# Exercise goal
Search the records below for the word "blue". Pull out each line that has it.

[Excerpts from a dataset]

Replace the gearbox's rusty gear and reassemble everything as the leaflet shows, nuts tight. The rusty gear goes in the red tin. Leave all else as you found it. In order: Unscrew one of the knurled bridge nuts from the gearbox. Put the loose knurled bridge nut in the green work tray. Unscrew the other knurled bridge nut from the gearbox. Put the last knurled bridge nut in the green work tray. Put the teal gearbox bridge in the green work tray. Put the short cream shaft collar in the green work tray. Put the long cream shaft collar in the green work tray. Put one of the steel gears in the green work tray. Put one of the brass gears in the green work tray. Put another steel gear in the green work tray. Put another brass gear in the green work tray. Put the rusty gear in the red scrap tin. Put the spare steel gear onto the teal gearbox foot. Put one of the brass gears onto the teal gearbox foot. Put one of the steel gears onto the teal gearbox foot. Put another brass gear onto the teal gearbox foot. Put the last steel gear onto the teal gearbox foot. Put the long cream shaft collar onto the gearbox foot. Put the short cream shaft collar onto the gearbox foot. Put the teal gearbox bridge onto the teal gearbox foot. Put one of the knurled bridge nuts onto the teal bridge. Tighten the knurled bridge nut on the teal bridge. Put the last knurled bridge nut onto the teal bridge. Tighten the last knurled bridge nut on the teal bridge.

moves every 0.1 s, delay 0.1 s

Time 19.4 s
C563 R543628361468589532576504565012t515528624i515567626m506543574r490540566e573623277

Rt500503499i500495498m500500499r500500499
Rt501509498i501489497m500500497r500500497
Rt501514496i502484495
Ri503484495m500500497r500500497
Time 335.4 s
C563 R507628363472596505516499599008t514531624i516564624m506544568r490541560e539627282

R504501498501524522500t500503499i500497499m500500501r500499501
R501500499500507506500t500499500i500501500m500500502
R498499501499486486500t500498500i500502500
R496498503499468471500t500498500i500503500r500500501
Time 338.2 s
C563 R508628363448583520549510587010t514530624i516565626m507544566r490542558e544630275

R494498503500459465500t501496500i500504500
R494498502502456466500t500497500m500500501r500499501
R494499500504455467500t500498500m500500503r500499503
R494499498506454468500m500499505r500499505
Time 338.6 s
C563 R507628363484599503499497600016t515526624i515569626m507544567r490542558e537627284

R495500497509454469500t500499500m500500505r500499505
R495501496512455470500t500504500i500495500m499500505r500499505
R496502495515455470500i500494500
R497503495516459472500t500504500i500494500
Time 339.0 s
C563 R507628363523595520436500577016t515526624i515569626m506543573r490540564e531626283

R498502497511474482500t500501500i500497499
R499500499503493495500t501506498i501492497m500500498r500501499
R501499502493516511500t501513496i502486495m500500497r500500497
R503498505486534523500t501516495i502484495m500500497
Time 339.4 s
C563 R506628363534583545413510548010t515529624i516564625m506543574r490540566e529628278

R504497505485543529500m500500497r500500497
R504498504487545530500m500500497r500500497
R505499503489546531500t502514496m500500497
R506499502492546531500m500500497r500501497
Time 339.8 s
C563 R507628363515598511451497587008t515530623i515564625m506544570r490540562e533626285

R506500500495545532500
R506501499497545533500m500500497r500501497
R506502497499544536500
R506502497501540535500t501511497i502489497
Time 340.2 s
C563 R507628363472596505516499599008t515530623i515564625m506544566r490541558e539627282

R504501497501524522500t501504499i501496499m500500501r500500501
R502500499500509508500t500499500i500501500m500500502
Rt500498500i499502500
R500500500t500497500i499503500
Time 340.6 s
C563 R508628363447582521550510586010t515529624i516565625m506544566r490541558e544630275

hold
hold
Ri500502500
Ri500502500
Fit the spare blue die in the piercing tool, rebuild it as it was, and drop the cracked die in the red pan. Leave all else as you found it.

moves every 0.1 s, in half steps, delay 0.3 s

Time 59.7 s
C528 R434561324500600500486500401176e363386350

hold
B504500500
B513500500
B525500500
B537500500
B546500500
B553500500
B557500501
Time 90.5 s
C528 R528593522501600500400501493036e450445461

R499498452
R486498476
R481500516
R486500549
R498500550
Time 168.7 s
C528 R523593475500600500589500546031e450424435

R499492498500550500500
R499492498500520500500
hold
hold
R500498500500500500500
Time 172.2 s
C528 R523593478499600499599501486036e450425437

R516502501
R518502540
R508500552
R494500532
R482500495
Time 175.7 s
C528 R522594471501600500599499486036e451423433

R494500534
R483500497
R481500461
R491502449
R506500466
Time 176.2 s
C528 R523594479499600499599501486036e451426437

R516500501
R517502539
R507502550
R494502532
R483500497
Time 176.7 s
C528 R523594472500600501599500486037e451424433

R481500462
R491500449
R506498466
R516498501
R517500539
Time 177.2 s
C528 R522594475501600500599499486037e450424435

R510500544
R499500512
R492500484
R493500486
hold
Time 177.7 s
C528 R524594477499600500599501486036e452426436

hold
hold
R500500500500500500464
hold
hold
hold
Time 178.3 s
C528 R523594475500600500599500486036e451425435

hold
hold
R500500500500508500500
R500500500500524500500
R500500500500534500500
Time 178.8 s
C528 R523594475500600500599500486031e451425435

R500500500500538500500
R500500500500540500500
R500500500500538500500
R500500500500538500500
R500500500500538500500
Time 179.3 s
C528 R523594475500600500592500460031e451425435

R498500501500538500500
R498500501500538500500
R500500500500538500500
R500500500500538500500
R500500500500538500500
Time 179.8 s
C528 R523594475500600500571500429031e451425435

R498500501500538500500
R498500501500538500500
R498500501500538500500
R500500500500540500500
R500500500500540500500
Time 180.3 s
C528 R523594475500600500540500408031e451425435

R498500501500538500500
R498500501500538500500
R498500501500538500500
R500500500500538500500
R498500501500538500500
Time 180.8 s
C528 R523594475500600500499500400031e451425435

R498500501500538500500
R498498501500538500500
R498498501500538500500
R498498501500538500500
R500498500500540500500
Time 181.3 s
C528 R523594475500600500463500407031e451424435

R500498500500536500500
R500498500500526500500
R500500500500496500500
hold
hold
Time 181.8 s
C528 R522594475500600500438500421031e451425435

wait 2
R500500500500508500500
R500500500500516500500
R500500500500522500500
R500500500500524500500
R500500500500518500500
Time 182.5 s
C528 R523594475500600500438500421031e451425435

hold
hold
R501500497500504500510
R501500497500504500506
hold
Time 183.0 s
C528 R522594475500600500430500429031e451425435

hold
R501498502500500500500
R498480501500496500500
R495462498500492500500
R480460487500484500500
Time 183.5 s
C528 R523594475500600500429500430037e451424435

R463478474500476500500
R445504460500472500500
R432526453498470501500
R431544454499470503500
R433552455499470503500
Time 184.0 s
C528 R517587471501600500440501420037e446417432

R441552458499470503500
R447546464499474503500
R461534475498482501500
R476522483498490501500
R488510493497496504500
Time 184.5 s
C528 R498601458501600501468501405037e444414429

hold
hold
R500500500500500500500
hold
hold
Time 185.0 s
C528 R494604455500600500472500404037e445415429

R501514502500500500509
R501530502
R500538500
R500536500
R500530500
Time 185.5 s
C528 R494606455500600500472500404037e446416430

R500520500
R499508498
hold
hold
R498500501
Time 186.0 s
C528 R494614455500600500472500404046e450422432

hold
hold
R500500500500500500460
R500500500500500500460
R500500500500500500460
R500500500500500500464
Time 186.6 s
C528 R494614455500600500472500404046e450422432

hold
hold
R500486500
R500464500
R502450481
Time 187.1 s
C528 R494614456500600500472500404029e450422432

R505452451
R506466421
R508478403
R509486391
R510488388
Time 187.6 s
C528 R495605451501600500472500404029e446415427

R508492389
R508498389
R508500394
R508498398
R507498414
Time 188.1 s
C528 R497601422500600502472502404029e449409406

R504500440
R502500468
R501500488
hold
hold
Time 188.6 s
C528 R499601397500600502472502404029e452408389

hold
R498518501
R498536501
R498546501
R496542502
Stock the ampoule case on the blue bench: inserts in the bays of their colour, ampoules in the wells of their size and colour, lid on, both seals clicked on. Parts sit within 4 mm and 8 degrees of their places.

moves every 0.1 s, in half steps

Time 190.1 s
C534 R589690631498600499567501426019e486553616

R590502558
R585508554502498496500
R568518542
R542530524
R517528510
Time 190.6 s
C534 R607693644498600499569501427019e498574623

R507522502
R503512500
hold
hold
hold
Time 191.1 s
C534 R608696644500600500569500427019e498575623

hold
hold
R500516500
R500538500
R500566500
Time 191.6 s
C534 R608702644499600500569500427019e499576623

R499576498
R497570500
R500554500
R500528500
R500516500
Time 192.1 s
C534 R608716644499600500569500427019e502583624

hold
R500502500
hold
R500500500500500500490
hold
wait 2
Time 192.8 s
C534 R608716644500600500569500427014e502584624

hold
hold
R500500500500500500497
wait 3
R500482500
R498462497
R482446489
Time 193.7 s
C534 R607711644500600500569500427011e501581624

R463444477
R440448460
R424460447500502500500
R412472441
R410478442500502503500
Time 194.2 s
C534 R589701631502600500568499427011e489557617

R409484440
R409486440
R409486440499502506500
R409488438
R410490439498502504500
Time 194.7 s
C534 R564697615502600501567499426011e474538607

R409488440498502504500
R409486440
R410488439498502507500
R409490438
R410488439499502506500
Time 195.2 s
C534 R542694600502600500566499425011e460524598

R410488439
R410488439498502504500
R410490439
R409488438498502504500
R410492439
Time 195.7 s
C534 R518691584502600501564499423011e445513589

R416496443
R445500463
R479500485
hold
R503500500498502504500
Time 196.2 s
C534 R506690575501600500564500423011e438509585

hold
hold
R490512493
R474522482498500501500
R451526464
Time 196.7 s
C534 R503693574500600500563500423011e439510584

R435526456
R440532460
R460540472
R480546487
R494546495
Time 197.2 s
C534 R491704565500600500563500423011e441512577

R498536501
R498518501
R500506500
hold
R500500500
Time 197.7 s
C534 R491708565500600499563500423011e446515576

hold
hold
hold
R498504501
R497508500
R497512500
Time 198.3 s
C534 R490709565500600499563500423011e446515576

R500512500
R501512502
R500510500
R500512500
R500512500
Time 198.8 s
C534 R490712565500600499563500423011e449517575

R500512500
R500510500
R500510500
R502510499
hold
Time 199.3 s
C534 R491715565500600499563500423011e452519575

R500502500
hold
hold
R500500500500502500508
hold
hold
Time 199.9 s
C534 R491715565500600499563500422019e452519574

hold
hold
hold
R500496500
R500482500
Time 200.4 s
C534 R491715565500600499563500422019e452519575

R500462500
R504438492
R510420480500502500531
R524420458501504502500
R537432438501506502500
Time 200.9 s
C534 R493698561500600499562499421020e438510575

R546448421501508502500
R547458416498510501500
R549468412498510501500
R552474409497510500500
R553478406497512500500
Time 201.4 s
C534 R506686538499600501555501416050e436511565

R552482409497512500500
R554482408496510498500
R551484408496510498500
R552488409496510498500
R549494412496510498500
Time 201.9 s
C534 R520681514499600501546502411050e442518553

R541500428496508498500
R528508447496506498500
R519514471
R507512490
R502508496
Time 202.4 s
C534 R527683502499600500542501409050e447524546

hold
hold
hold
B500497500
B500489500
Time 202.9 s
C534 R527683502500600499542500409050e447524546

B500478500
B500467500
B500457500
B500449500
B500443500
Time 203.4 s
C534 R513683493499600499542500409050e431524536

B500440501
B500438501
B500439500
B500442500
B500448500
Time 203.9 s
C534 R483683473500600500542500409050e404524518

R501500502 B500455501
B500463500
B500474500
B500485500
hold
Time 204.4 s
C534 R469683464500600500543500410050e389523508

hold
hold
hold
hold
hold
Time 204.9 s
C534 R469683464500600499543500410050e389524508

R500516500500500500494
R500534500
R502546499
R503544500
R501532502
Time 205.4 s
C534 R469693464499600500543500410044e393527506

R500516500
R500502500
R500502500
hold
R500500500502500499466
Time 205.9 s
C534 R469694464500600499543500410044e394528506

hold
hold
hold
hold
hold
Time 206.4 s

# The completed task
Fit the spare blue die in the piercing tool, rebuild it as it was, and drop the cracked die in the red pan. Leave all else as you found it.
Stock the ampoule case on the blue bench: inserts in the bays of their colour, ampoules in the wells of their size and colour, lid on, both seals clicked on. Parts sit within 4 mm and 8 degrees of their places.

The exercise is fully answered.